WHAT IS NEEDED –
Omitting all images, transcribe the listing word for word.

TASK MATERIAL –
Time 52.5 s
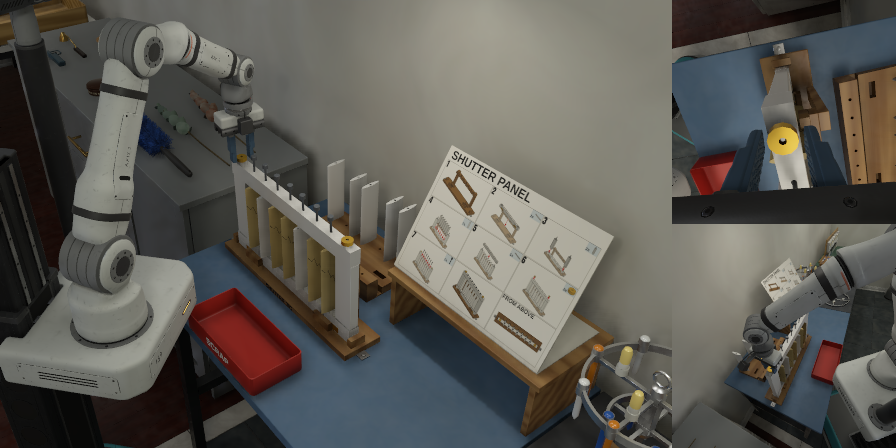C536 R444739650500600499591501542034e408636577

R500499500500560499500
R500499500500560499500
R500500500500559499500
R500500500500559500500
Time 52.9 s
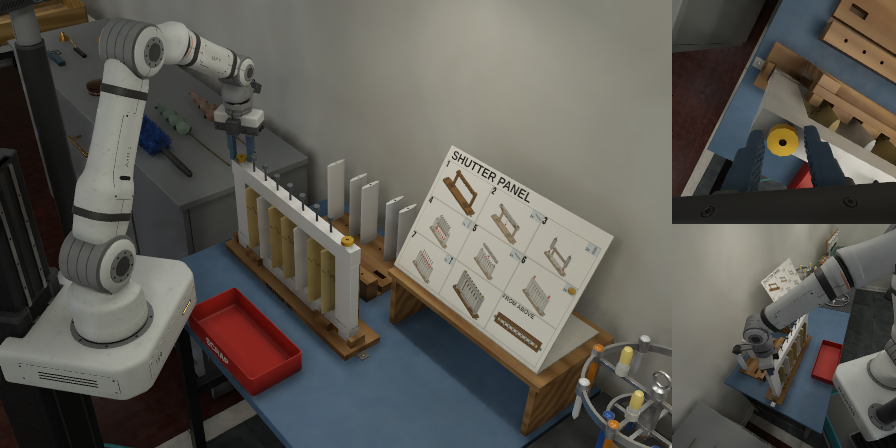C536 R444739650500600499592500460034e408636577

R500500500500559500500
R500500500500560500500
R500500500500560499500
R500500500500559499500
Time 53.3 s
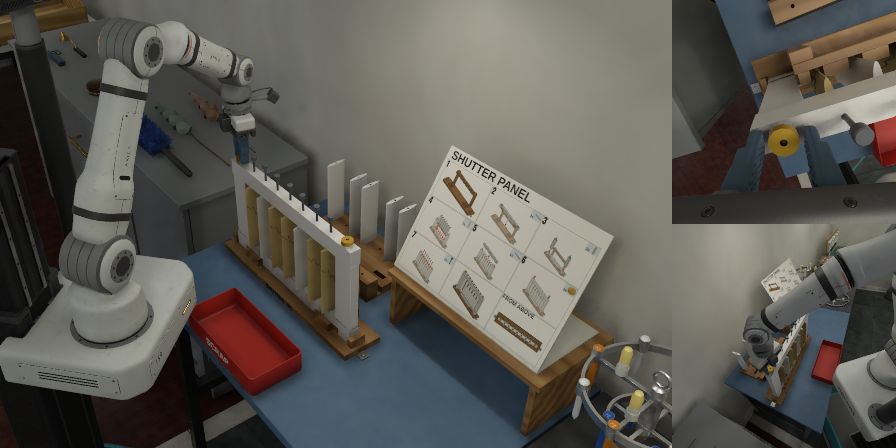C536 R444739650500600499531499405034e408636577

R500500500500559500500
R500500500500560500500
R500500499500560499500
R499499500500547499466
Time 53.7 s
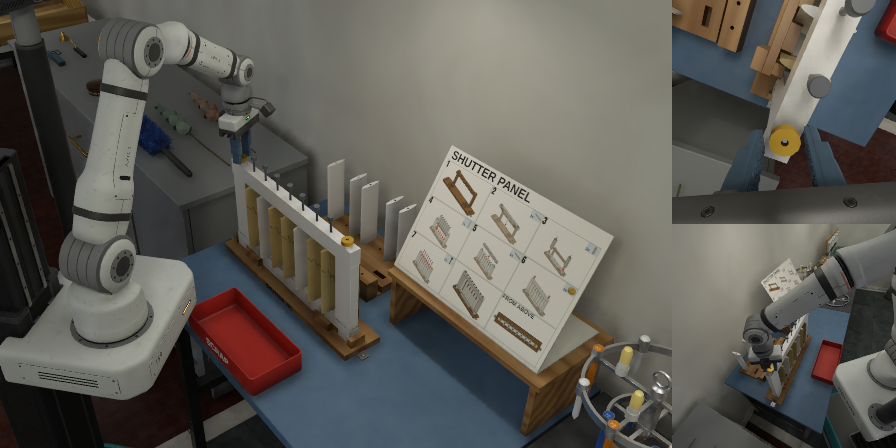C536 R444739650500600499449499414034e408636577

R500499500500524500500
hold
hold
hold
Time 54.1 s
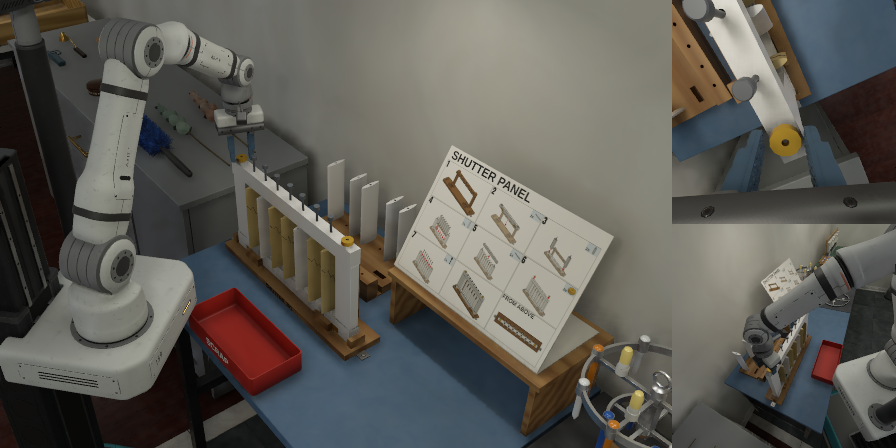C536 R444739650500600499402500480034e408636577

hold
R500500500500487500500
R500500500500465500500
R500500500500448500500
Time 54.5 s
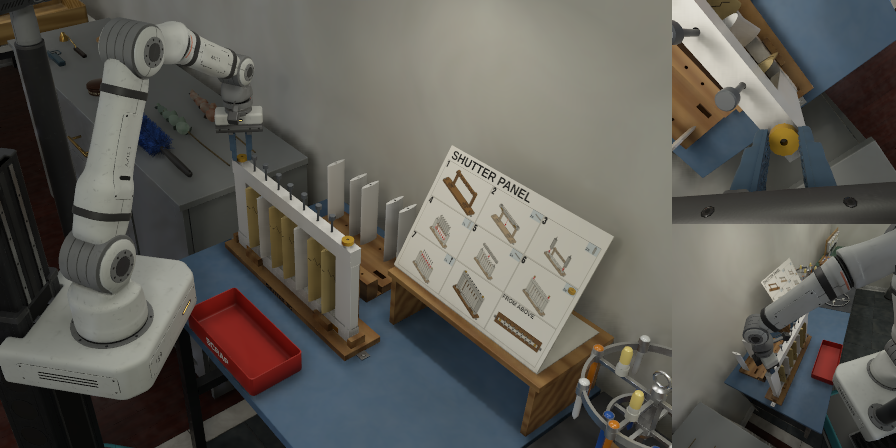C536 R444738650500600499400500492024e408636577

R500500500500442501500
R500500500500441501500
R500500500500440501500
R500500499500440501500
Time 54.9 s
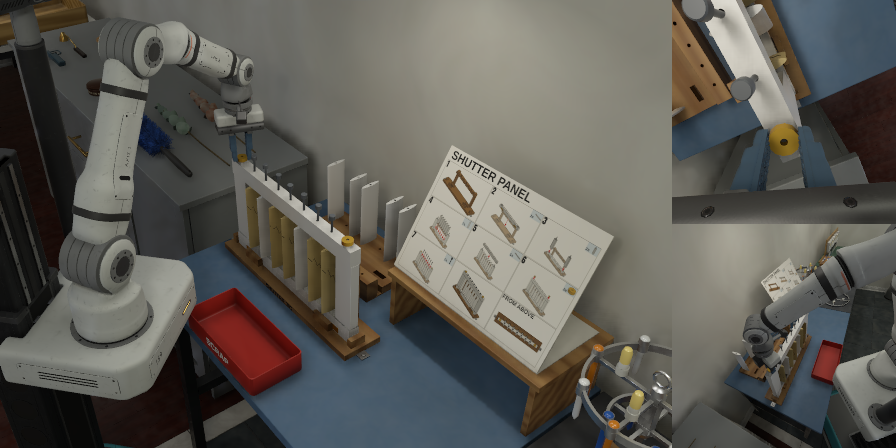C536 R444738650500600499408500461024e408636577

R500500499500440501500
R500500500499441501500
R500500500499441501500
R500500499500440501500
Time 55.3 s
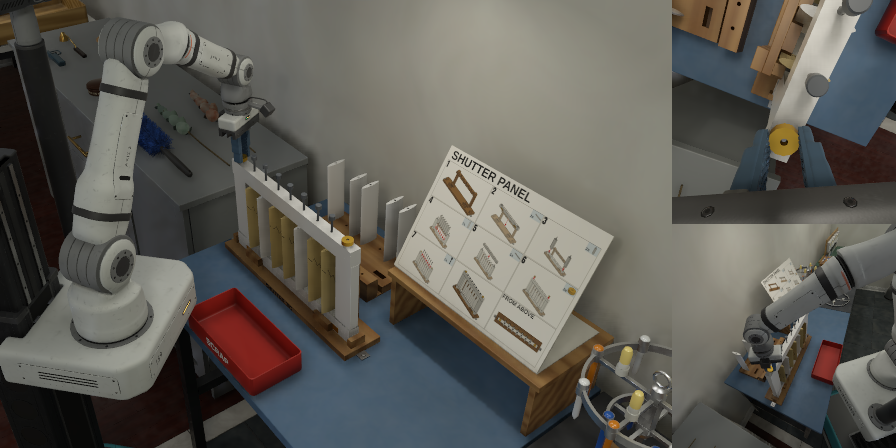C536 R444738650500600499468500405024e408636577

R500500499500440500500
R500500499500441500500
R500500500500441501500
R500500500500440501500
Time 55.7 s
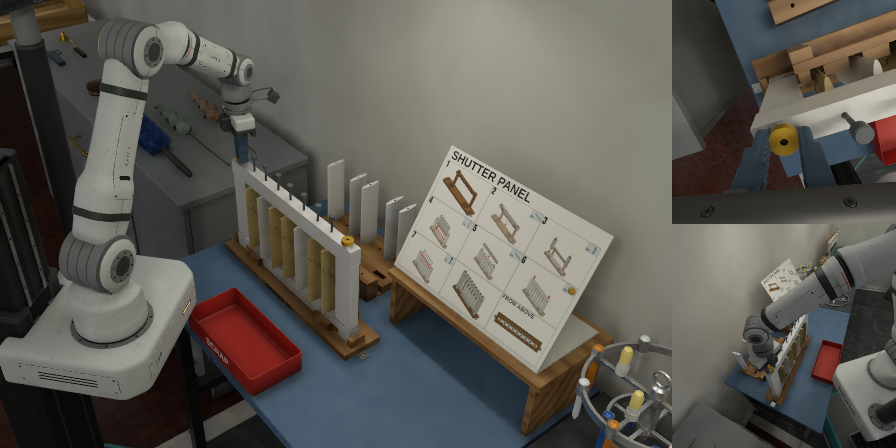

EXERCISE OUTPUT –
Time 52.5 s
C536 R444739650500600499591501542034e408636577

R500499500500560499500
R500499500500560499500
R500500500500559499500
R500500500500559500500
Time 52.9 s
C536 R444739650500600499592500460034e408636577

R500500500500559500500
R500500500500560500500
R500500500500560499500
R500500500500559499500
Time 53.3 s
C536 R444739650500600499531499405034e408636577

R500500500500559500500
R500500500500560500500
R500500499500560499500
R499499500500547499466
Time 53.7 s
C536 R444739650500600499449499414034e408636577

R500499500500524500500
hold
hold
hold
Time 54.1 s
C536 R444739650500600499402500480034e408636577

hold
R500500500500487500500
R500500500500465500500
R500500500500448500500
Time 54.5 s
C536 R444738650500600499400500492024e408636577

R500500500500442501500
R500500500500441501500
R500500500500440501500
R500500499500440501500
Time 54.9 s
C536 R444738650500600499408500461024e408636577

R500500499500440501500
R500500500499441501500
R500500500499441501500
R500500499500440501500
Time 55.3 s
C536 R444738650500600499468500405024e408636577

R500500499500440500500
R500500499500441500500
R500500500500441501500
R500500500500440501500
Time 55.7 s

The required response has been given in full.